Electronic Air Filters

Electronic air cleaners differ from mechanical air filters in that they use an electronic charge to trap particles similar to the way static electricity works. There are several types of electronic air filters. Electrostatic precipitators are installed in your air handler where they draw air across an ionized section of the filter and attach a positive electrical charge to the particles in the air. These charged particles are attracted to, and accumulate on, negatively charged collector plates.

Ion generators, another type of electronic filter, work in a similar way but without the collector plates. These devices emit charged ions into the air where they attach to other particles and collect on objects like furniture, walls or the ground.

Oregon City Home Air Filtration Installation Experts

Your family deserves to breathe clean air. For people suffering from existing respiratory problems, air filtration can be a necessity. Whole home filtration systems can reduce allergy flare-ups that result from pollen, dust and other pollutants like pet dander. Many homes in the Oregon City area are well-insulated which can leave little room for ventilation of normal allergens. Clean Air Act, Inc. has a full range of products that can remove pollutants from your air and ensure that you and your family are comfortable all year long.

For more information about improving the air quality in your Oregon City home with products such as an Aprilaire Air Cleaning system, give Clean Air Act, Inc. a call today!

Plants & Indoor Air Quality

Wednesday, November 2nd, 2011

In our Molalla elementary school, we were taught that plants are the “lungs of the Earth.” They remove carbon dioxide from the air and release oxygen, which is great because it is the exact opposite of our respiratory process.

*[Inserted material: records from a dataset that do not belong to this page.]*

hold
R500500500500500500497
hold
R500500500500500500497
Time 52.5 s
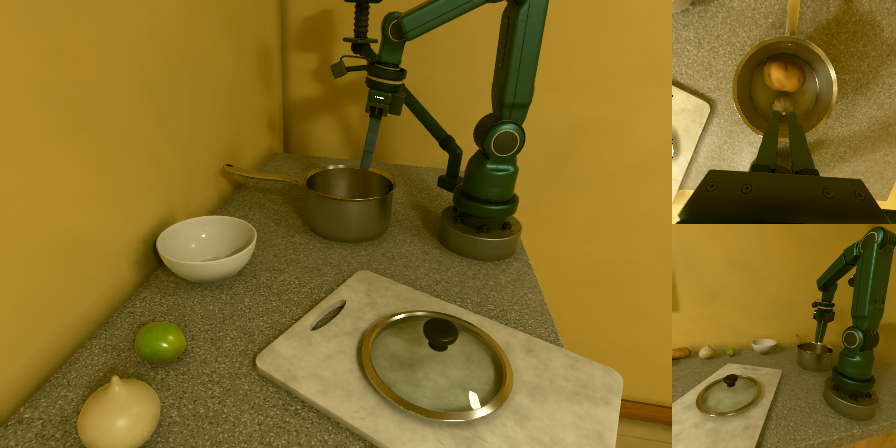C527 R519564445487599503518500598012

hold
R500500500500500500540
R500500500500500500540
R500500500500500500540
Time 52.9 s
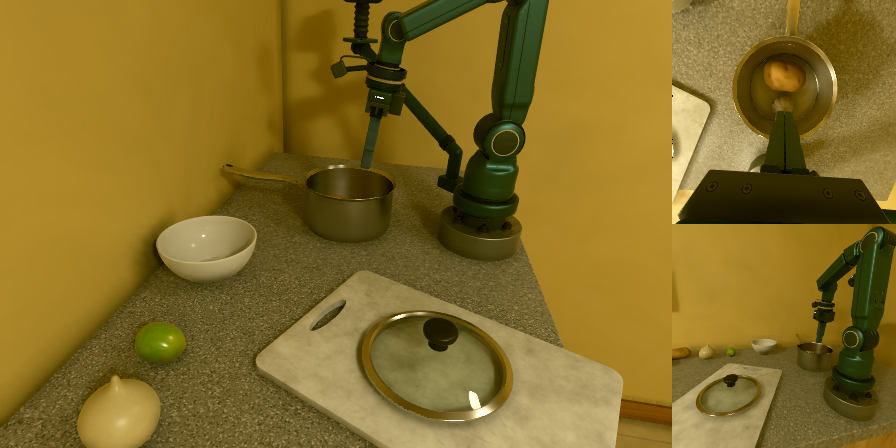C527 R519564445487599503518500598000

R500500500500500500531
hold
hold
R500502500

They also clean the air in the process, like natural air pollution scrubbers, improving the quality of the air around them.

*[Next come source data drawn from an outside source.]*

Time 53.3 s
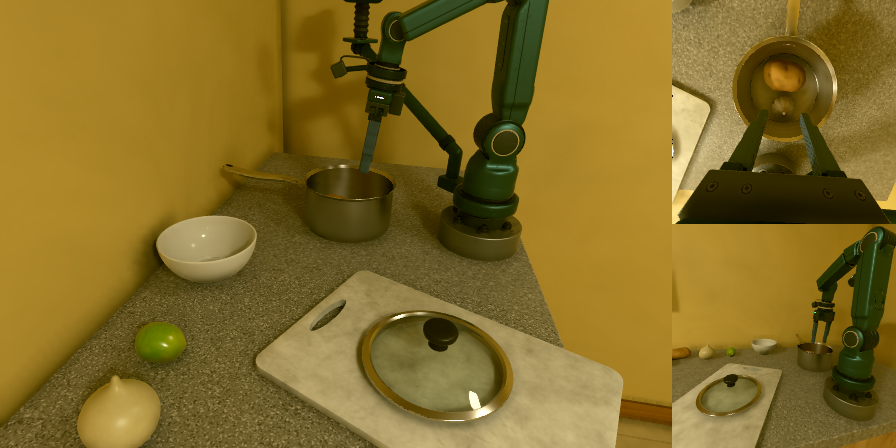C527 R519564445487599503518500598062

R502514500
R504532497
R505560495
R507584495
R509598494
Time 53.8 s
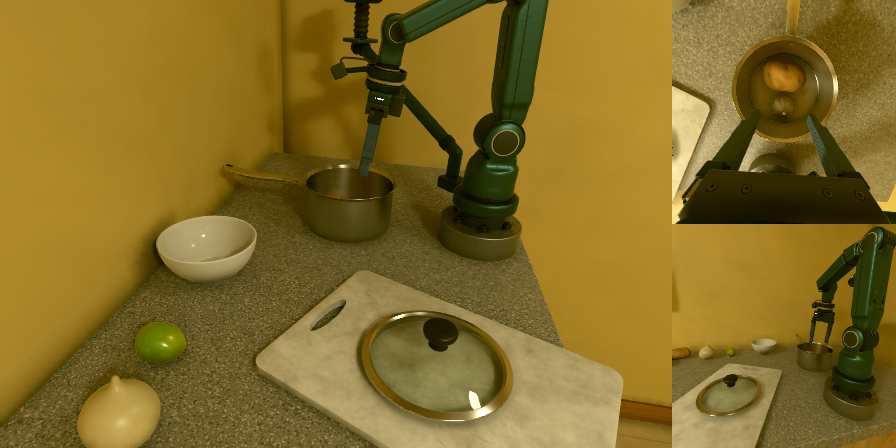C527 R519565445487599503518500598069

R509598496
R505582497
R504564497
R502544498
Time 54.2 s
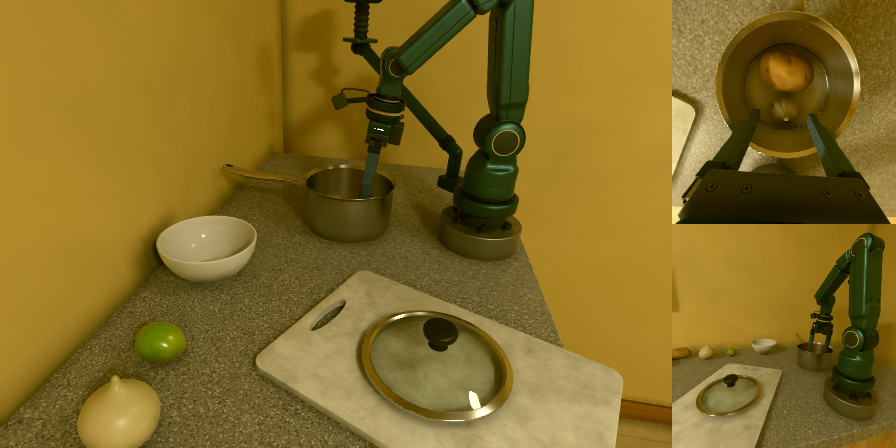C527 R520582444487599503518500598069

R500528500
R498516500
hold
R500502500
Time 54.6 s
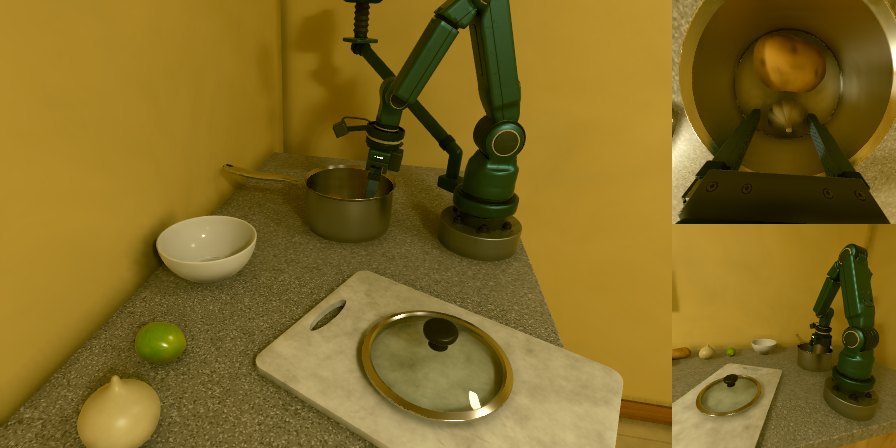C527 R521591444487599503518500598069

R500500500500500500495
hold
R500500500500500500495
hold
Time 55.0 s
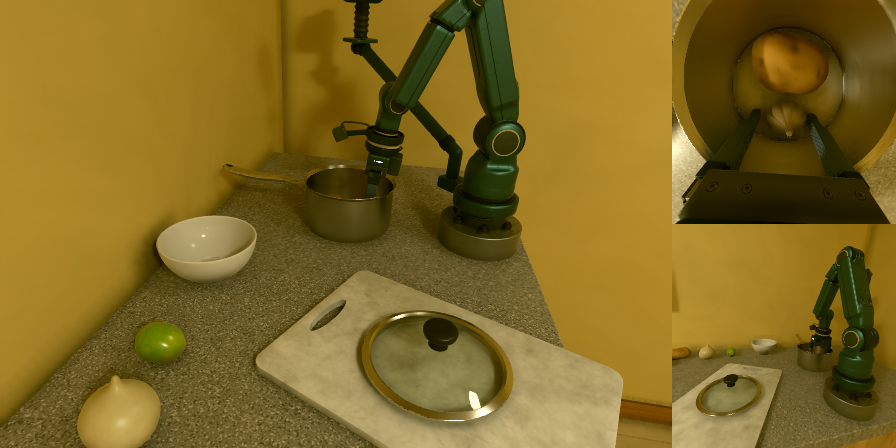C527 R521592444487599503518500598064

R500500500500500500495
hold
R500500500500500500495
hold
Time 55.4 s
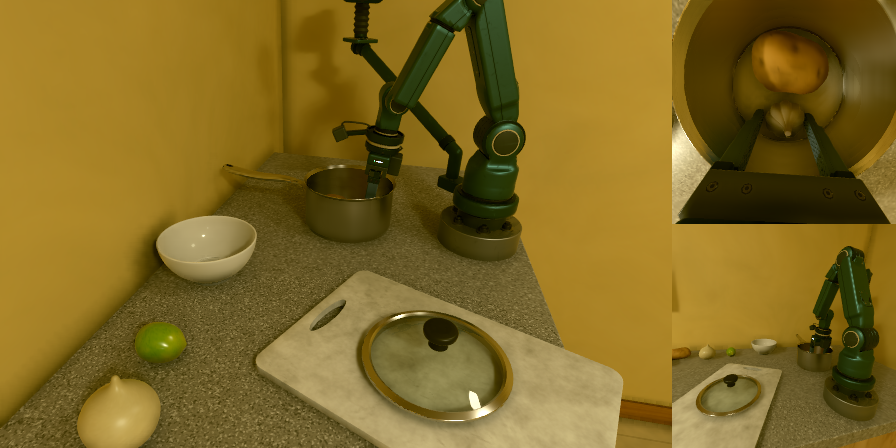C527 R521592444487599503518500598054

Given this, it’s not surprising that people have sought to harness the respiratory power of plants to improve air quality in their homes. One study by the National Aeronautics and Space Administration (NASA) in the 1980s even identified the best plants for improving indoor air quality.

This seems like great news for people who suffer from asthma or allergies, or who just want a natural way to purify the air in their homes. However, plants are not without their drawbacks. It is not a simple as to just bring a plant into the home. A plant is really an entire ecosystem, with many other organisms latched on for dear life. There are bacteria in the soil, for one, and there may be bugs or fungi in the soil or on the plant that you can’t even see.

Most of these are harmless, but not always. The fungus can be a problem, for example, if the spores get into the air. This can make allergies and asthma worse, not better.

That doesn’t mean you have to toss out that nice spider plant or Boston fern in the garbage, however. After all, it is probably doing a great job of filtering out some inorganic pollutants, it’s increasing the oxygen concentration of the room and it looks nice. Instead of getting rid of it, just give it a partner.

Adding an air cleaner like a fan with a filter can help purge the organic gunk that may be coming from the plant, while the plant is taking care of the other stuff. The result is cleaner, better air, which can be a relief to asthma and allergy sufferers.